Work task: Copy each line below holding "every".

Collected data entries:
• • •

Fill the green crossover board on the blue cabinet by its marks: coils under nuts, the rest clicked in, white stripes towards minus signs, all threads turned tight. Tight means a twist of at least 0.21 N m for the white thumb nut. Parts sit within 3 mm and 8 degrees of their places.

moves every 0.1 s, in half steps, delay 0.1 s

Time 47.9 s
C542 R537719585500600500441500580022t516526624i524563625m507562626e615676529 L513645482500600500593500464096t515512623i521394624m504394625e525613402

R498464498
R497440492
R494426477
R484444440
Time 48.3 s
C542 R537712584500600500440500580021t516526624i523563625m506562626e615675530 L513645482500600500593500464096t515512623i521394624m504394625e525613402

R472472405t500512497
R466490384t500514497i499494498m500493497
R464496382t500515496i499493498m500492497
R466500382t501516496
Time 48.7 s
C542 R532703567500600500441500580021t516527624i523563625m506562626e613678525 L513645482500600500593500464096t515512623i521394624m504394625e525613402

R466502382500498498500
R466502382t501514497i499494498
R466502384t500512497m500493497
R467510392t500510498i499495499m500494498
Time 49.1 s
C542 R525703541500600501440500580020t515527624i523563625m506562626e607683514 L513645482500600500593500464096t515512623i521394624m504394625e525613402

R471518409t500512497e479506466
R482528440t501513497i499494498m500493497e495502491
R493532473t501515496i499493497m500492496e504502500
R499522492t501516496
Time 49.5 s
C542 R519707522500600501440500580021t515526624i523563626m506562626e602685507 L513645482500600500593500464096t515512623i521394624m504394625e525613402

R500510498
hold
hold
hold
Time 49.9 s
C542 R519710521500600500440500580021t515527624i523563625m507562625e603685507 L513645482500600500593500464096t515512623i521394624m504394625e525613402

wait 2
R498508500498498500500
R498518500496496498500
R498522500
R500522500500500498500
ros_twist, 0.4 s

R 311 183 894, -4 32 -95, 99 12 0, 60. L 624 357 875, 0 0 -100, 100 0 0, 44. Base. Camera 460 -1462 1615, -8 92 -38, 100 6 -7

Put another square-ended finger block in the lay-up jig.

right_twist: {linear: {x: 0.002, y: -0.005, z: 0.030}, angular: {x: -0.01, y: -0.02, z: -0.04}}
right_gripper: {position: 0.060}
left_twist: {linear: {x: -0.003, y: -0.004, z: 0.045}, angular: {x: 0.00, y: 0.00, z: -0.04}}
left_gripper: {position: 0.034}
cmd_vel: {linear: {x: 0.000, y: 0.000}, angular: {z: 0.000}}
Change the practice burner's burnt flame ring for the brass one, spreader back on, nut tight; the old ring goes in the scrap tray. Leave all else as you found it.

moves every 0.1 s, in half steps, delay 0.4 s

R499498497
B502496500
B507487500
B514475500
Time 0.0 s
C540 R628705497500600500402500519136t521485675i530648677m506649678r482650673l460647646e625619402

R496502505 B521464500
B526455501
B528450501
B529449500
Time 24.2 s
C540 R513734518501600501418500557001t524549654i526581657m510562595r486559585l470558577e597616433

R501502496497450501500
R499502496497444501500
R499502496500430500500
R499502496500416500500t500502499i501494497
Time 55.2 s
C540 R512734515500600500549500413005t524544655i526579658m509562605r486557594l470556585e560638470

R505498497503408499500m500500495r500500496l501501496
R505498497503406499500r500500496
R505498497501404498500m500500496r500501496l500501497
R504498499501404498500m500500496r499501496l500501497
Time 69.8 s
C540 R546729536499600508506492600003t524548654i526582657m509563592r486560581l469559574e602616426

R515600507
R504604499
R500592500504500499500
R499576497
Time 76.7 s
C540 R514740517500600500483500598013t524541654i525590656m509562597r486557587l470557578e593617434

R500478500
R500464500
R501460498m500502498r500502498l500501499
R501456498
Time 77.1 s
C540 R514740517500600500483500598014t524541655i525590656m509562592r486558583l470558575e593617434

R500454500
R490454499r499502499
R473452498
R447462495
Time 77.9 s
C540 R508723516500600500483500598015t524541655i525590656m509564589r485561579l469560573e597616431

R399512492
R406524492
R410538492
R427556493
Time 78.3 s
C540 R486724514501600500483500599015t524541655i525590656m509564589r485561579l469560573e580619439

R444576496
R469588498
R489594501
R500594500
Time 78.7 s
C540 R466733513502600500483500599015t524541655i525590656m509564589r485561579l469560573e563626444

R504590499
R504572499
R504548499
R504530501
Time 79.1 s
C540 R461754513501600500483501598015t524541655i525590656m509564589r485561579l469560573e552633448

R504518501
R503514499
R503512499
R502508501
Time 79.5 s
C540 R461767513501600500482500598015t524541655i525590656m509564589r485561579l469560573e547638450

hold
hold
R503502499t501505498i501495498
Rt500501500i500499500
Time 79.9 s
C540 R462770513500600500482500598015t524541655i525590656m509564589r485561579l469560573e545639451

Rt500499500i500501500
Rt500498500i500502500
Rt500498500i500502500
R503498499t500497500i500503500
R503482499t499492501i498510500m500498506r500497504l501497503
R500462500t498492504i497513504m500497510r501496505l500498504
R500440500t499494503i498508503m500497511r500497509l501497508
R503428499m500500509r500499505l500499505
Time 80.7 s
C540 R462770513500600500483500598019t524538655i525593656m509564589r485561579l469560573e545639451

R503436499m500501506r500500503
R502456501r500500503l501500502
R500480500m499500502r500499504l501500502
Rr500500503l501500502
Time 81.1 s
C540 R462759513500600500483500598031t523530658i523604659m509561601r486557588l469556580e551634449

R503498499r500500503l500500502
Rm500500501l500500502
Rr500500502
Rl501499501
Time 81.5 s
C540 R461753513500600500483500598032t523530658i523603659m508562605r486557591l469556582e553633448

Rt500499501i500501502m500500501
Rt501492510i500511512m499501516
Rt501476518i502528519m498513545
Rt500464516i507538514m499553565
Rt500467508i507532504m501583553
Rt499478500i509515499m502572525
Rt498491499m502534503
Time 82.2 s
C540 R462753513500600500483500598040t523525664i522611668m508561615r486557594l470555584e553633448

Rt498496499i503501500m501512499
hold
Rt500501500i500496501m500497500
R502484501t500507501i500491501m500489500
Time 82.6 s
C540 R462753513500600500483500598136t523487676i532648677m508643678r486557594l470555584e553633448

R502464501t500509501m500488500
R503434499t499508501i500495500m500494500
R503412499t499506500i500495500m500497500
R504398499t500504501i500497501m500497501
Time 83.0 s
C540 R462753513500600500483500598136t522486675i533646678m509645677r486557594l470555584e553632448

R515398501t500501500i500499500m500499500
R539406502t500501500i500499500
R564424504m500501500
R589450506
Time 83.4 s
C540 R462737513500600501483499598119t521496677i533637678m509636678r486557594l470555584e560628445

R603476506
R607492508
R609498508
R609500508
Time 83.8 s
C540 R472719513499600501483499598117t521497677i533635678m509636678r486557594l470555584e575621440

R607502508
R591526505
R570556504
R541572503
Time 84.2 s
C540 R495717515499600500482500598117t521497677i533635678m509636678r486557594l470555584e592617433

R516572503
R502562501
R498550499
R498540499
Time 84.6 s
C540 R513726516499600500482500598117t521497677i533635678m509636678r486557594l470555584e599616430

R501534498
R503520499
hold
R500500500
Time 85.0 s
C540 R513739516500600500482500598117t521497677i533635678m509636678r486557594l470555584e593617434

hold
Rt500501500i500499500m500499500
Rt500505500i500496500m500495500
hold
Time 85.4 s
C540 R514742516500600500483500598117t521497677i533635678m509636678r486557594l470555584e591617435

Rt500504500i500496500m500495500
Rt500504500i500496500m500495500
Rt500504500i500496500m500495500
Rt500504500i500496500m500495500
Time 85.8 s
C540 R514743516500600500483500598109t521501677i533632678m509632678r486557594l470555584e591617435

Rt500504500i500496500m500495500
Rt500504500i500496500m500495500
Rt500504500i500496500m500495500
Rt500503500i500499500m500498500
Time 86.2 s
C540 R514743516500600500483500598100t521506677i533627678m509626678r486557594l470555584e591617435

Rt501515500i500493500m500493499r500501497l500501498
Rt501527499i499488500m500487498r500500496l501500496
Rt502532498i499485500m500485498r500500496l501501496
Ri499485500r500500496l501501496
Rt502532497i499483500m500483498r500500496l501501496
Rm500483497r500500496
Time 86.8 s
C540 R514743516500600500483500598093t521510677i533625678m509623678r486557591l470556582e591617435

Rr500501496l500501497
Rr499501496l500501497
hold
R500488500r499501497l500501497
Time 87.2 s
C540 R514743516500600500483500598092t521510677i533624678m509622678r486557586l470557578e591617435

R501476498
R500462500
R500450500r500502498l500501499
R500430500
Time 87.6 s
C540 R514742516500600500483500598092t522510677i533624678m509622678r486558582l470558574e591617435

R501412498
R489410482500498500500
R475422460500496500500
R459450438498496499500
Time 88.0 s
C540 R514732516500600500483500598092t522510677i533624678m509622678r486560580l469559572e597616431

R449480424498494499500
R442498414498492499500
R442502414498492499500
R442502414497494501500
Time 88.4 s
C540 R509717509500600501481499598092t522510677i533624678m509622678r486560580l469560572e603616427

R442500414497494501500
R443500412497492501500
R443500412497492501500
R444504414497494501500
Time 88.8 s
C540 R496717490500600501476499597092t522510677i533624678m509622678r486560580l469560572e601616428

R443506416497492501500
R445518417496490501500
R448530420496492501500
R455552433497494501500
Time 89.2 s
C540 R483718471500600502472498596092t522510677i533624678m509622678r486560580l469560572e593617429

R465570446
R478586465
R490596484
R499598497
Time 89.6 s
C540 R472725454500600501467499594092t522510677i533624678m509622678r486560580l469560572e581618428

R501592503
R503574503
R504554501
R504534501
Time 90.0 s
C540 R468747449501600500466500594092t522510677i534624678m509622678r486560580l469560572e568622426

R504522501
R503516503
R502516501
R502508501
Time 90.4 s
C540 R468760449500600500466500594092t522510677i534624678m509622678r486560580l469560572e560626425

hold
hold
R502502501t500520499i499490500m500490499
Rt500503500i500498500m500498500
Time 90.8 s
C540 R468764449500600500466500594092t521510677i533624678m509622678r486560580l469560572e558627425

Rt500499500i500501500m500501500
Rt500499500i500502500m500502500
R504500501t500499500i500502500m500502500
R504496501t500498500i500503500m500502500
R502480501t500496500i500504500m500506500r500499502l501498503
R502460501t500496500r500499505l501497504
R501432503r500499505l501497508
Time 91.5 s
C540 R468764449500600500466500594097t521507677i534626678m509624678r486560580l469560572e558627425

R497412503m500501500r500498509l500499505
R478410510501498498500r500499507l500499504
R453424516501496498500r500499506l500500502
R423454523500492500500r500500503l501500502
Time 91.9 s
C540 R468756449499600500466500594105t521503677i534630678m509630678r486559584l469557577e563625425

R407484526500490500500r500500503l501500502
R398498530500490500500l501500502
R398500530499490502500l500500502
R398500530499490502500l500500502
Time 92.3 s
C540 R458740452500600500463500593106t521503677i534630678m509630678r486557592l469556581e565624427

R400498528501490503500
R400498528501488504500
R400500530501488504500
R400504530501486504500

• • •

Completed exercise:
moves every 0.1 s, in half steps, delay 0.1 s
moves every 0.1 s, in half steps, delay 0.4 s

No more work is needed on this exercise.